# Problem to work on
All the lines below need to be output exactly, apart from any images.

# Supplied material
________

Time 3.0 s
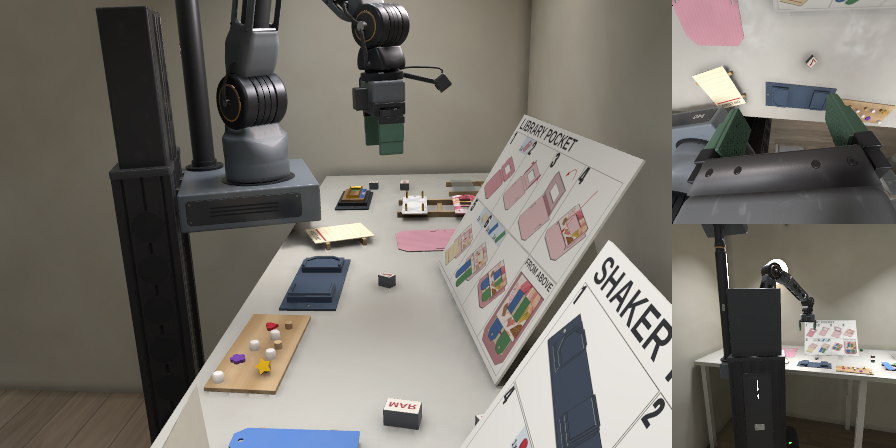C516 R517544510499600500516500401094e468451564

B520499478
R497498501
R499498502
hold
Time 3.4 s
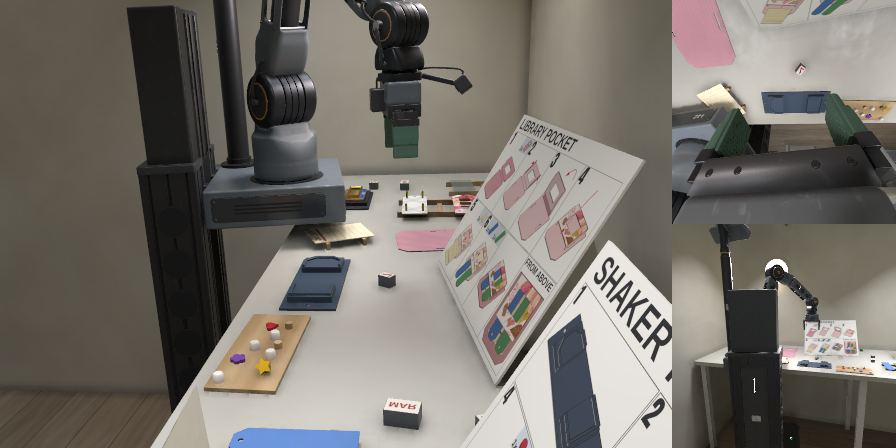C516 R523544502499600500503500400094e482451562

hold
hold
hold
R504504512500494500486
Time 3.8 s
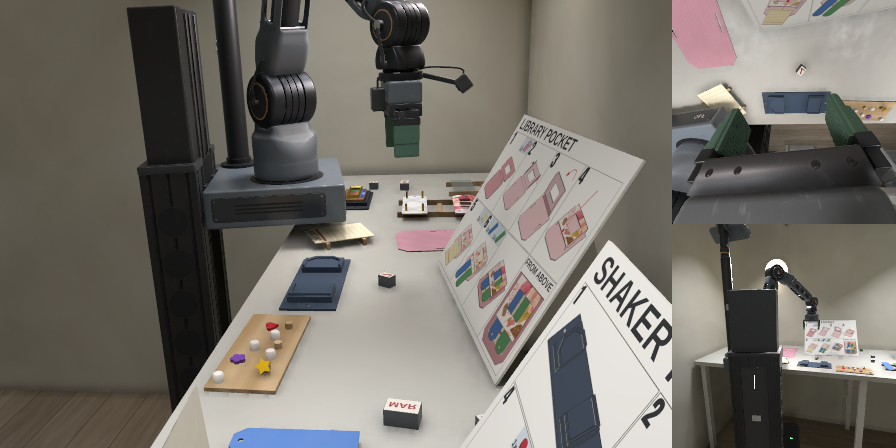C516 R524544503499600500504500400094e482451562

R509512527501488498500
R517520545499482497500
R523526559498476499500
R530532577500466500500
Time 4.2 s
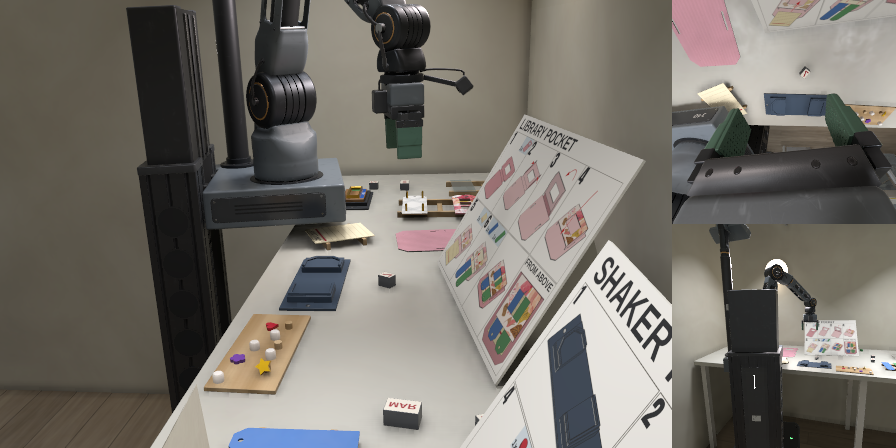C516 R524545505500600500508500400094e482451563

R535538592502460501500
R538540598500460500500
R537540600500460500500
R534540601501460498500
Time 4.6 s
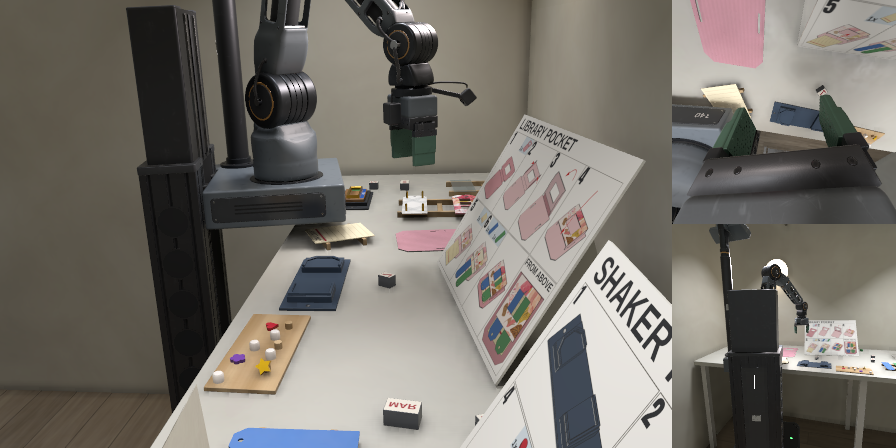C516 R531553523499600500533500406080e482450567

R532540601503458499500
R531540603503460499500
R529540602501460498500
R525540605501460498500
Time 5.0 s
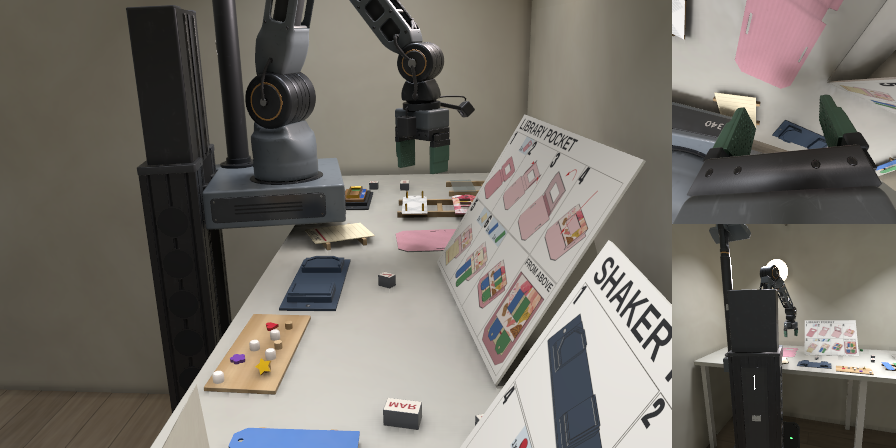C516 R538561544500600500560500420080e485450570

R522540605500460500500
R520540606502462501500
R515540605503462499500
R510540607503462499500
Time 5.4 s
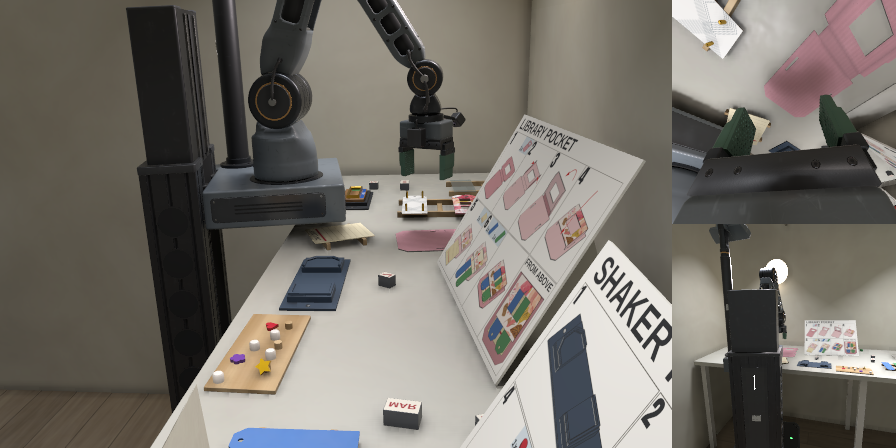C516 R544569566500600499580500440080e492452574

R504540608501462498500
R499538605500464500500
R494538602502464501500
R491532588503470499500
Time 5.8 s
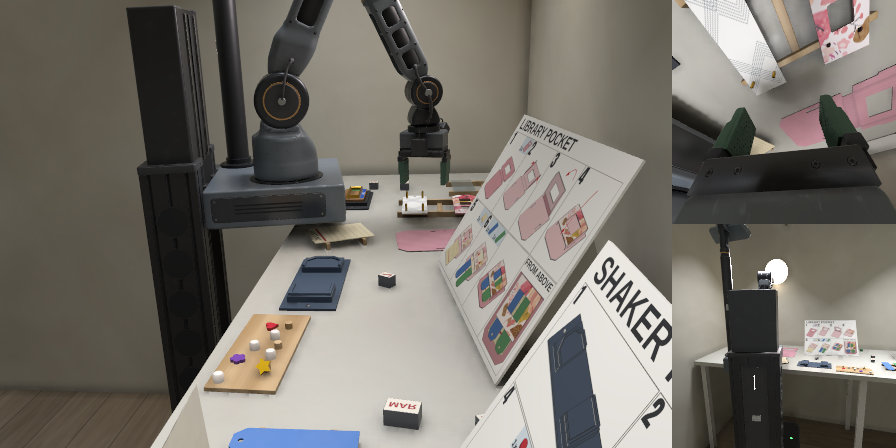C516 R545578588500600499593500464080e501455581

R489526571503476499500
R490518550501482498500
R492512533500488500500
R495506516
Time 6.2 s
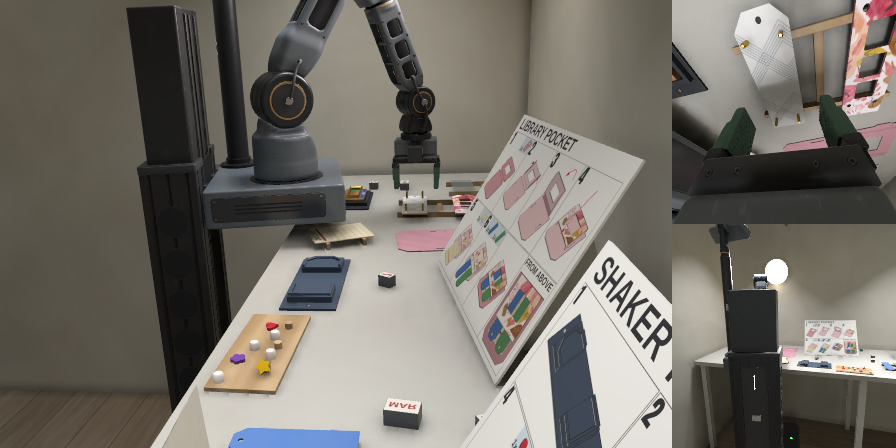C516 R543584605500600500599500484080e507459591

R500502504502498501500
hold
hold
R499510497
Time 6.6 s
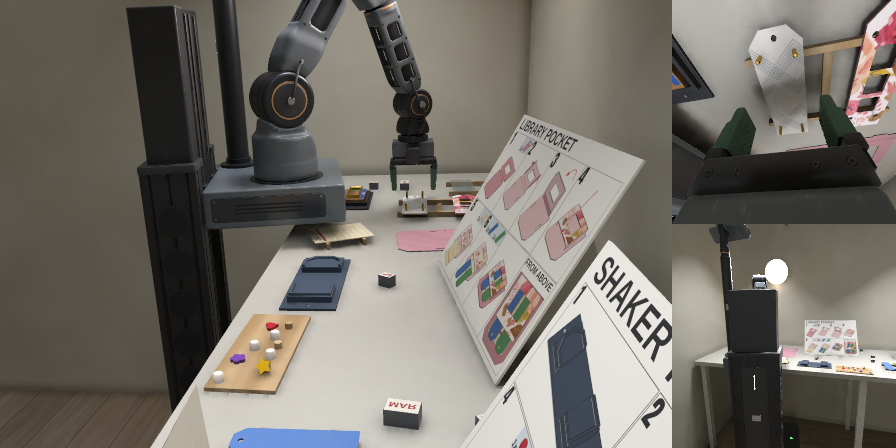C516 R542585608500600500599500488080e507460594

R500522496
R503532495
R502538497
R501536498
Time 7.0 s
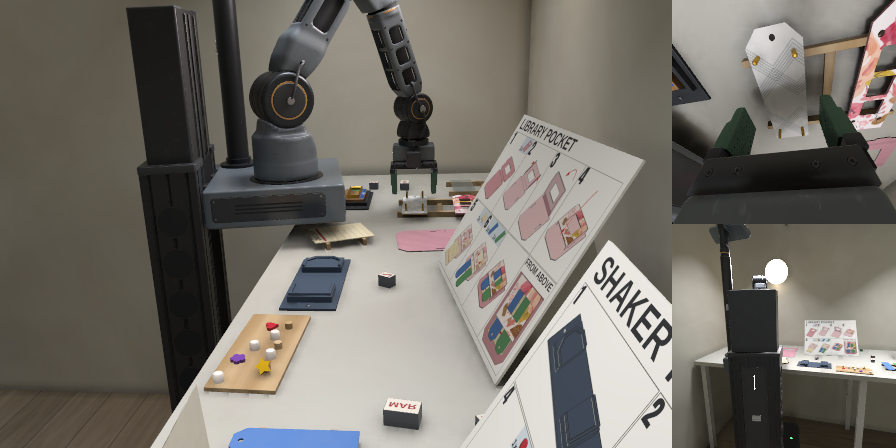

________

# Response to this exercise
Time 3.0 s
C516 R517544510499600500516500401094e468451564

B520499478
R497498501
R499498502
hold
Time 3.4 s
C516 R523544502499600500503500400094e482451562

hold
hold
hold
R504504512500494500486
Time 3.8 s
C516 R524544503499600500504500400094e482451562

R509512527501488498500
R517520545499482497500
R523526559498476499500
R530532577500466500500
Time 4.2 s
C516 R524545505500600500508500400094e482451563

R535538592502460501500
R538540598500460500500
R537540600500460500500
R534540601501460498500
Time 4.6 s
C516 R531553523499600500533500406080e482450567

R532540601503458499500
R531540603503460499500
R529540602501460498500
R525540605501460498500
Time 5.0 s
C516 R538561544500600500560500420080e485450570

R522540605500460500500
R520540606502462501500
R515540605503462499500
R510540607503462499500
Time 5.4 s
C516 R544569566500600499580500440080e492452574

R504540608501462498500
R499538605500464500500
R494538602502464501500
R491532588503470499500
Time 5.8 s
C516 R545578588500600499593500464080e501455581

R489526571503476499500
R490518550501482498500
R492512533500488500500
R495506516
Time 6.2 s
C516 R543584605500600500599500484080e507459591

R500502504502498501500
hold
hold
R499510497
Time 6.6 s
C516 R542585608500600500599500488080e507460594

R500522496
R503532495
R502538497
R501536498
Time 7.0 s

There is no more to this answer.